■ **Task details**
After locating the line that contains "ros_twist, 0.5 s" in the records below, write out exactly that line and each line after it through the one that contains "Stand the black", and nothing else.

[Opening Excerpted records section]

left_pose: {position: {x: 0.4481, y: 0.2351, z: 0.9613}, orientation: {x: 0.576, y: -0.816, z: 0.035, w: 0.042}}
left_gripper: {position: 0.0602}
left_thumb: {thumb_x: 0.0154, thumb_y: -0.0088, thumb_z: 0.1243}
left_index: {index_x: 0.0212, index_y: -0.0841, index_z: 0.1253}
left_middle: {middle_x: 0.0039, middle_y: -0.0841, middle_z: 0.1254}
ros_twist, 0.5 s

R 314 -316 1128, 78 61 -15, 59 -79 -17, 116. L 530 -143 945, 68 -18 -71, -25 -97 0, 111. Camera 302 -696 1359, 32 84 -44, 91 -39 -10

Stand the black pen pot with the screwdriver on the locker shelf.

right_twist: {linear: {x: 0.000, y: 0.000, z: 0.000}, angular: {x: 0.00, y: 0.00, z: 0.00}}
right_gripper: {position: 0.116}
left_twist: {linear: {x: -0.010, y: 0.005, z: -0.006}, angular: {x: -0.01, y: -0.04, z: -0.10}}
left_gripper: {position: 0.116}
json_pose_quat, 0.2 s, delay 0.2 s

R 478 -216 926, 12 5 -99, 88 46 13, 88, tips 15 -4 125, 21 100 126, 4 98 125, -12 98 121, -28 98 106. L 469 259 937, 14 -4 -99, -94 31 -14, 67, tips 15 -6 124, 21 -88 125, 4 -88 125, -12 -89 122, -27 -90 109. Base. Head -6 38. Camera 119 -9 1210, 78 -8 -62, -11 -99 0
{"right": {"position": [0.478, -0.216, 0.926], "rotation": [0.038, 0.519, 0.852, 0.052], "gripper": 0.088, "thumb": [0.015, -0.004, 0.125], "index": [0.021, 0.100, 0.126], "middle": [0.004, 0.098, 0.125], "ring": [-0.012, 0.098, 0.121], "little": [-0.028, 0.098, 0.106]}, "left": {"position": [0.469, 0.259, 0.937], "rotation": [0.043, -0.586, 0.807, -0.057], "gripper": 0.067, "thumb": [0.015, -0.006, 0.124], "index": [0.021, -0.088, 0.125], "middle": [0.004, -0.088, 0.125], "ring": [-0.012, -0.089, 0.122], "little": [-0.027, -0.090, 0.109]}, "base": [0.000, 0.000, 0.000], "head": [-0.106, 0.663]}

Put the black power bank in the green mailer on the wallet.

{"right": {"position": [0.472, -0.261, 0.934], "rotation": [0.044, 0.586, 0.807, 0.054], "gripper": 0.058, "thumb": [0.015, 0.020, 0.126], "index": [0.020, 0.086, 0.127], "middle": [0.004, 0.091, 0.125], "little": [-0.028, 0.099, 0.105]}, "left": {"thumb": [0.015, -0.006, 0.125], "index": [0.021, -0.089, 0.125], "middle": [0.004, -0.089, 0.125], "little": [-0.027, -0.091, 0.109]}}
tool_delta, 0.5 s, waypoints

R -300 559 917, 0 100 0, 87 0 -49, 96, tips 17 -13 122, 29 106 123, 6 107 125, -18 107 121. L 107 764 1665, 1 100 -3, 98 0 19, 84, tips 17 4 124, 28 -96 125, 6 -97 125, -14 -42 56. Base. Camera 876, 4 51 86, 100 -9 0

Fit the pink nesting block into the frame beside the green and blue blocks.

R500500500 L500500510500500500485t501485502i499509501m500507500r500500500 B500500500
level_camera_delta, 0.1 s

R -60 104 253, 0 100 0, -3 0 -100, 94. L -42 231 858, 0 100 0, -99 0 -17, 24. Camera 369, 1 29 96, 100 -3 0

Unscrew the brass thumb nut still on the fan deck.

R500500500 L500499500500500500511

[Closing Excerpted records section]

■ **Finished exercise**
ros_twist, 0.5 s

R 314 -316 1128, 78 61 -15, 59 -79 -17, 116. L 530 -143 945, 68 -18 -71, -25 -97 0, 111. Camera 302 -696 1359, 32 84 -44, 91 -39 -10

Stand the black pen pot with the screwdriver on the locker shelf.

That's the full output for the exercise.